Özel Danışman Downer’in KKTC’yi ziyaret edip bazı Siyasi Parti, Sivil Toplum Örgütü ve Sendika yöneticilerini, “Türk tarafının detaylara boğularak müzakerelerin akışını yavaşlattığı” suçlamasıyla Cumhurbaşkanı Dr. Derviş Eroğlu’na karşı kışkırtarak, seslerini yükseltmesini istemesi, KKTC halkından büyük tepki görmesine neden olmuştu.
Bu ziyaret sonrasında kimlerin yapay ve sudan bahanelerle Eroğlu’na çattığını görmek ilginç oldu. Özellikle de “bayram değil, seyran değil, eniştem beni niye öptü” misali bir siyasi partinin müzakerelerin gidişatı ile ilgili protesto yürüyüşü yapması ve bazı sendikaların da Downer’in istekleri doğrultusunda açıklama yapmaları, Downer’in kimleri KKTC’de piyon gibi kullandığını su yüzüne çıkardı.
İşin ilginç yanı, Avrupa Birliği Bakanı ve Baş müzakereci Egemen Bağış’ın Londra’da Intercontinental Otel’de söylediği “Seçeneklerin arasında birleşmenin de bulunduğu ve 44 yıldır devam eden müzakerelerin çıkmaza girmesi durumunda KKTC’nin Türkiye’ye ilhakının da çözüm modellerinden bir tanesi olduğu” sözlerine tepki gösterenler de aynı Siyasi Parti, aynı Sivil Toplum Örgütü ve aynı Sendika yöneticileri.
Sayın Bağış’ın sözlerinde hiçbir yanlışlık yok.
Elbette ki KKTC’nin Türkiye’ye ilhakı çözümlerden bir tanesi.
KKTC halkının yarısından fazlası bunu isterse, hiçbir Siyasi Parti, Sendika ve Sivil Toplum Örgütü bunun karşısında duramaz, buna engel de olamaz.
Bütün yapabilecekleri, KKTC içinde kendilerinin kabul edilemez addedilen düşüncelerine taraftar bulamayınca, çareyi yurt dışında yardım aramak ve bu güne değin KKTC’nin veya da Kıbrıslı Türklerin varlığını kabul etmemiş kuruluşlardan medet ummaktır.
Tarihimizde Sayın Egemen Bağış’ın söylediklerinin canlı örneği Hatay’ın 23 Haziran 1939’da Türkiye’ye ilhakıdır.
Hatay’ın Türkiye’ye ilhakını yaşayanların birçoğu hala daha hayatta. Bu insanlara görüşülüp “İlhak’ın Sözlü Tarih”i hakkında bilgi de alınabilir.
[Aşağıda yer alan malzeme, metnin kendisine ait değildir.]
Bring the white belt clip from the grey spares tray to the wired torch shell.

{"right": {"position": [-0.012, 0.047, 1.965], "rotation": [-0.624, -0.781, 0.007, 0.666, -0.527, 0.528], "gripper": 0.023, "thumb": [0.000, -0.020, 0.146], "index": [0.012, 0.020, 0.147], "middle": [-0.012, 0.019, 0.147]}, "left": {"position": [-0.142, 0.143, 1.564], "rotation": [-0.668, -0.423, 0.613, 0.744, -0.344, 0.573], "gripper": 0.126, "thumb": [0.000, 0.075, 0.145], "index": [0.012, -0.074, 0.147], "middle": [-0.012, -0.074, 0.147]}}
İsteyen Hatay’ın Türkiye’ye ilhakın ile ilgili yaşanmış politik süreci ve doğru bilgileri
http://www.atam.gov.tr/index.php?Page=DergiIcerik&IcerikNo=722
adresinden de okuyup öğrenebilir.
Artık Kıbrıs sorununu çözmek için üzerinde son 44 yıldır uğraşılan ve görüşmelerin sürdürüldüğü “Federasyon tipi çözümün”, Kıbrıs sorununa çözüm olamayacağını, konu ile ilgili birçok yabancı diplomat dile getirmekte. Bunu Mısır’daki sağır sultan bile duydu ama ülkemizde bazı kişilerin hala kulaklarına ulaşmamış anlaşılan.
Rumların kendileri de artık federasyon tipi çözüm istememekte, “Türkler Kuzeyde, biz Güneyde bu şekilde ayrı ayrı birbirine komşu devletlerin içinde yaşamlarımızı sürdürelim” demektedir. Birkaç ay evvel yapılan EuroBarometre sonuçları da bunu açıkça ortaya koyuyor zaten.
Kıbrıs’ta “Federasyon Tipi Çözüm”ün tarihe gömüldüğü kesin. Müzakerelerin çıkmaza gireceği de kesin. 1 Temmuz’un Milat olacağı da…
1 Temmuz sonrasında artık “Federasyon modeli çözüm” dışında başka çözümlerin de masaya konacağı gerçeğine herkes hazır olmalıdır. Kıbrıslı Türklerin 1968’de başlayıp hala daha devam eden müzakereleri bir o kadar daha beklemek gibi niyetinin olmadığı hem 2009 Milletvekili, hem 2010 Cumhurbaşkanlığı seçimlerinden, hem de EuroBarometre’nin KKTC’de yaptığı Kamuoyu yoklamalarının sonuçlarından anlaşılabilir.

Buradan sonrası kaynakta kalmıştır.